Nachdem ich fast 15 Jahre lang Katzen hatte und ich das mit den vielen Haaren wirklich nicht besonders schön fand, war für uns ziemlich schnell klar, dass es ein Hund werden sollte, der nicht haart, der nicht zu groß wird und der von seinem Charakter her ein Begleithund ist, der nicht zu aufgeregt ist und keinen Jagdtrieb hat.

So kamen wir schnell auf die Rassen Pudel, Malteser, Havaneser oder eine Mischung aus diesen Rassen wie z.B. Maltipoo, Havapoo usw. Diese Hybridrassen sind zur Zeit ja sehr „in“ und das hat mich dann doch, je mehr ich mich damit beschäftigt habe, zusehens abgeschreckt. Ein reiner Pudel wäre uns vermutlich zu eigen gewesen und der kann durchaus auch Jagdtrieb haben, ein Malteser wäre mir zu weiß gewesen (ich wollte einfach keinen ganz weißen Hund haben) und dann blieb am Ende der Havaneser übrig, den es eben in allen Farben gibt. Das mit den Farben war aber natürlich nicht der Hauptgrund.

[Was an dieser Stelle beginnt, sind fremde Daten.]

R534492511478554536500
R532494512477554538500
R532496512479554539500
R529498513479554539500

Am Ende sollte natürlich alles irgendwie zusammenpassen und der Hund auch zu uns. Havaneser haaren nicht, da sie keinen Fellwechsel haben. Sie brauchen aber auf Grund ihres Haarkleides natürlich mehr Pflege als z.B. ein Labrador. Havaneser sind sehr intelligent, lieben ihr Rudel, lernen schnell und sind gerne überall mit dabei. Ein echter Familien- und Begleithund und auf Grund der kleinen Größe auch (theoretisch) überall hin mitzunehmen. Das alles waren Kriterien, die für uns sehr wichtig waren.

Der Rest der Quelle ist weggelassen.